Consider the following sentence:
Did you know you can donate "stuff"?
"Stuff" in this case means "anything besides cash." It's the lead-in to an article informing users on a charity's website that they can gift things like stocks, bonds, vehicles, real estate, commodities, jewelry, and other non-cash assets.
The APA Style Guide says to put question marks:
- Inside, if question mark or exclamation point is part of quoted material
- Outside, if question mark or exclamation point is not part of quoted material
What makes me uncertain about my example sentence is that I'm not sure how to properly apply the "quoted material" test. It seems to me that the quote marks are being used here as scare quotes, to signal unusual usage, or perhaps it's nonstandard usage where a typographic change, like italicizing or bolding, would be more appropriate.
In any case, the bottom line is the quotes are not being used to denote "quoted material," at least in the sense of "material that is being quoted from elsewhere." This APA rule seems to be only addressing that type of quotation mark usage. So I'm not sure whether the question marks should go inside or outside the quote marks.
The simplest "solution" is to interpret "quoted material" to mean anything that is in quote marks, whether or not clearly a quote of content from another author or location. Is this an appropriate interpretation?
I'm particularly interested in references to reputable sources that address this question. Thank you!
Answer
The APA Style Guide is not a legal text trying to cover all bases in a final way. You are quoting the word stuff in the sense that you are putting quotation marks around it. Unless you are quoting the question Stuff?, the question mark is obviously not part of the quoted material.

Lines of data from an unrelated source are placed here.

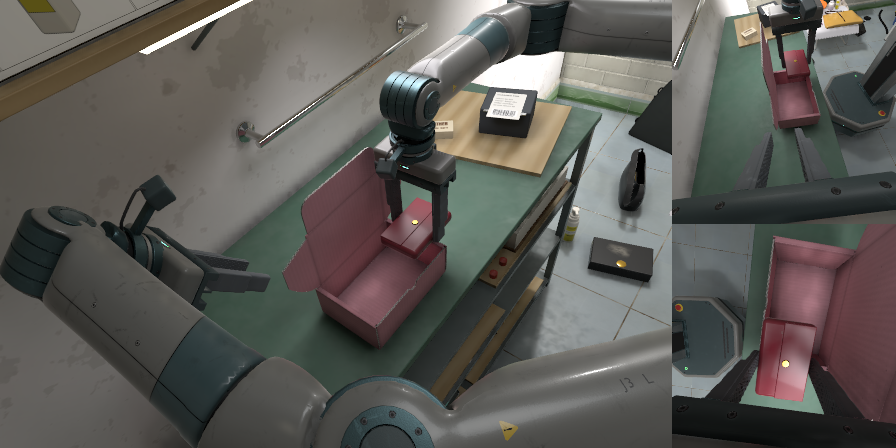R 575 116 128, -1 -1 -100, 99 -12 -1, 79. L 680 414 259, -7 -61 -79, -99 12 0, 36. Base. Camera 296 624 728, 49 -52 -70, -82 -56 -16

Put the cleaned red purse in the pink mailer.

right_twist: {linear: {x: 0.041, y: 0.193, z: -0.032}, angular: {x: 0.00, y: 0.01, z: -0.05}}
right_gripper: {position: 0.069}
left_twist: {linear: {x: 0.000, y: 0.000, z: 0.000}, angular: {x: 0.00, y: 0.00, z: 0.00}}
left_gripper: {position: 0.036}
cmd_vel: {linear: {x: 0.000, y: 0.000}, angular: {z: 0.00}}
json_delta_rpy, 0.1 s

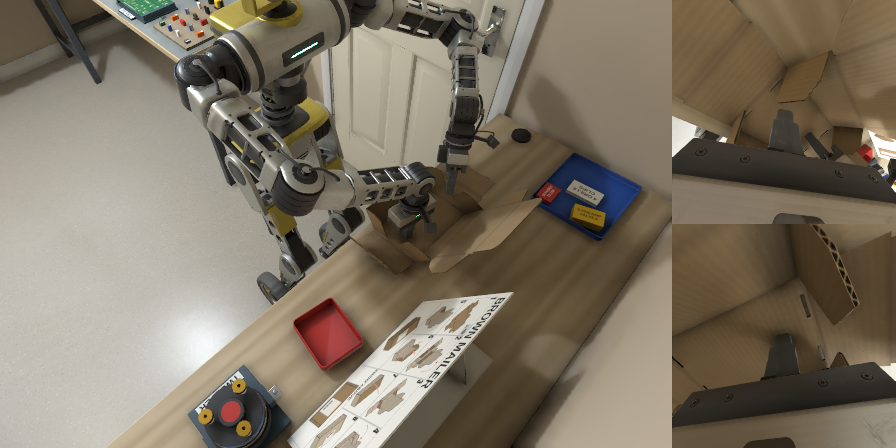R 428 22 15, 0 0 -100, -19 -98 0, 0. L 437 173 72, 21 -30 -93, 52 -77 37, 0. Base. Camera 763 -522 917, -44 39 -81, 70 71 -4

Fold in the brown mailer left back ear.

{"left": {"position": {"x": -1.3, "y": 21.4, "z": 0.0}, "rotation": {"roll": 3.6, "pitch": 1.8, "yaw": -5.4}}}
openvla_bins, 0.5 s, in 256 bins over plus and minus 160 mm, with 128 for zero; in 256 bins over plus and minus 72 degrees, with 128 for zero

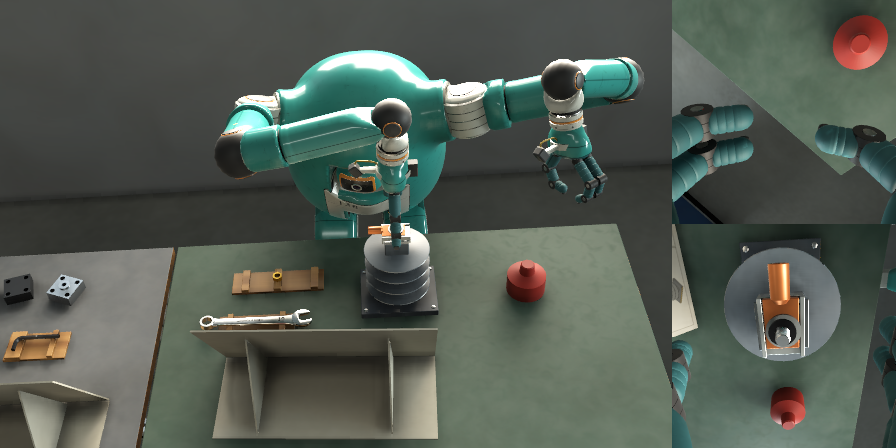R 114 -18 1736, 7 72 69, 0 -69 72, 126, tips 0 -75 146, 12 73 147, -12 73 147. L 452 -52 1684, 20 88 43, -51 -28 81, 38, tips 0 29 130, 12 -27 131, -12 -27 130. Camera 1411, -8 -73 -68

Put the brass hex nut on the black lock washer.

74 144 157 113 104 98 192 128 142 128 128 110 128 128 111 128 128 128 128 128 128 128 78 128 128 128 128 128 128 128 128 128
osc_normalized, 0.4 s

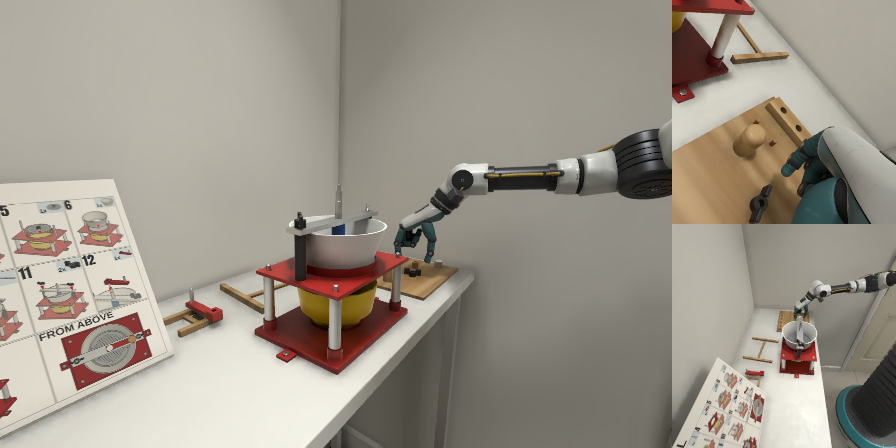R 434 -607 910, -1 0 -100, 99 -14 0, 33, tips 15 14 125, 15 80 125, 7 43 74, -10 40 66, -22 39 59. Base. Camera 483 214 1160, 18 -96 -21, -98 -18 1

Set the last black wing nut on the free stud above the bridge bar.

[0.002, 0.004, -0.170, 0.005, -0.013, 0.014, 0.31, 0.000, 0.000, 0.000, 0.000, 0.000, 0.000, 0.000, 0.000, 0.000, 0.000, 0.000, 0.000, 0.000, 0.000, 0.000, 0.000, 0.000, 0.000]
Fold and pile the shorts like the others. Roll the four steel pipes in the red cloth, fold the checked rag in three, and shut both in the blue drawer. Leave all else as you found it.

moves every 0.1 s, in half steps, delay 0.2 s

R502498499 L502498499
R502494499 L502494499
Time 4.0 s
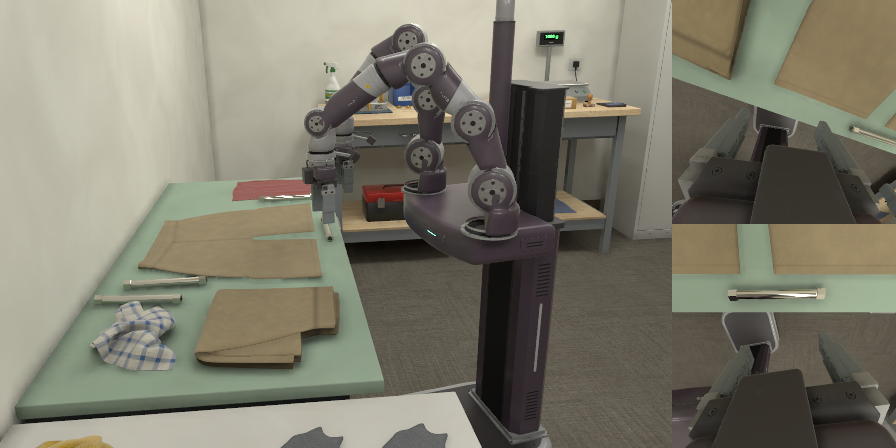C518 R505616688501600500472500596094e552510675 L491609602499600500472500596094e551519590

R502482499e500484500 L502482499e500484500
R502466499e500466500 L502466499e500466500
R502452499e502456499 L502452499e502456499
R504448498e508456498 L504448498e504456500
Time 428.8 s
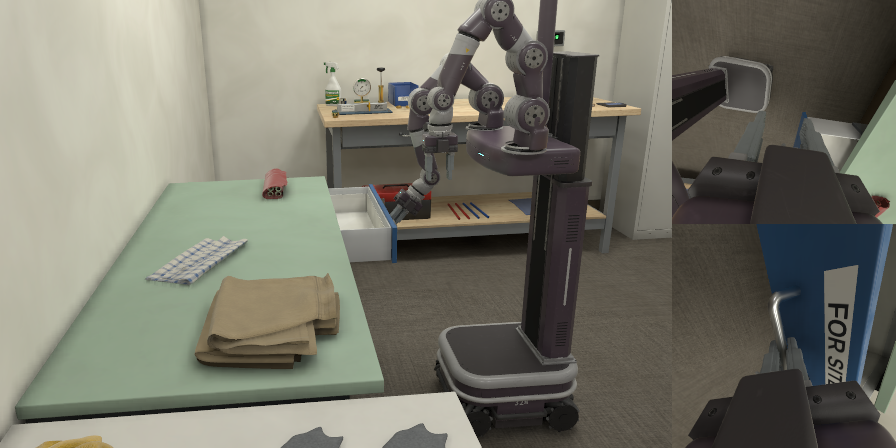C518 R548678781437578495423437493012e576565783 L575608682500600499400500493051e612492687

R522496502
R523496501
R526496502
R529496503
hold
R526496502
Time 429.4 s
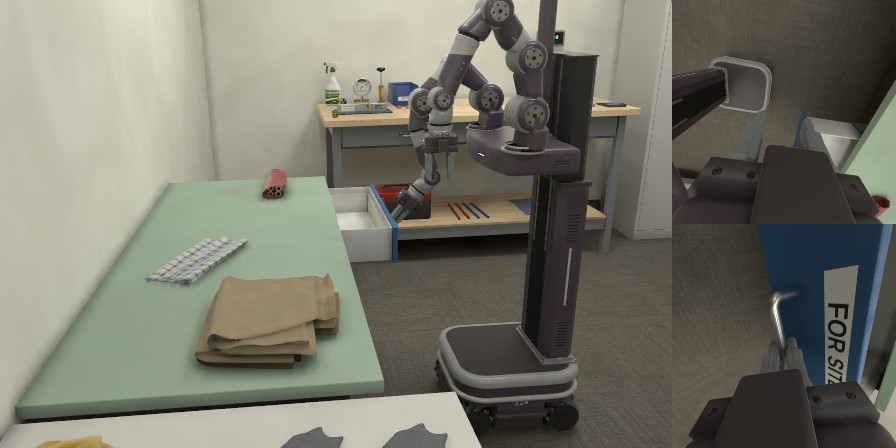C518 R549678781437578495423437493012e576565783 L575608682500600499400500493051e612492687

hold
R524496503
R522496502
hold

Also, the APA Style Guide is only for dubious cases. Since there was never a typographic tradition of putting large punctuation such as question marks inside the quotation marks when they don't logically belong there, the question doesn't even arise for question marks in the first place and so naturally the APA Style Guide was not written with the intent of settling it. (The tradition of putting periods and commas inside the quotation marks was originally in order to put them closer to an alphabetic letter so as to protect the delicate (physical) letter/type/sort against breaking off. It is only by inertia that some style guides still require it now that the necessity no longer exists. To the extent that there is an optical problem, a thin negative space that could be applied automatically would be a better solution.) It's just an accident that the APA Style Guide can be interpreted so as to yield the correct result.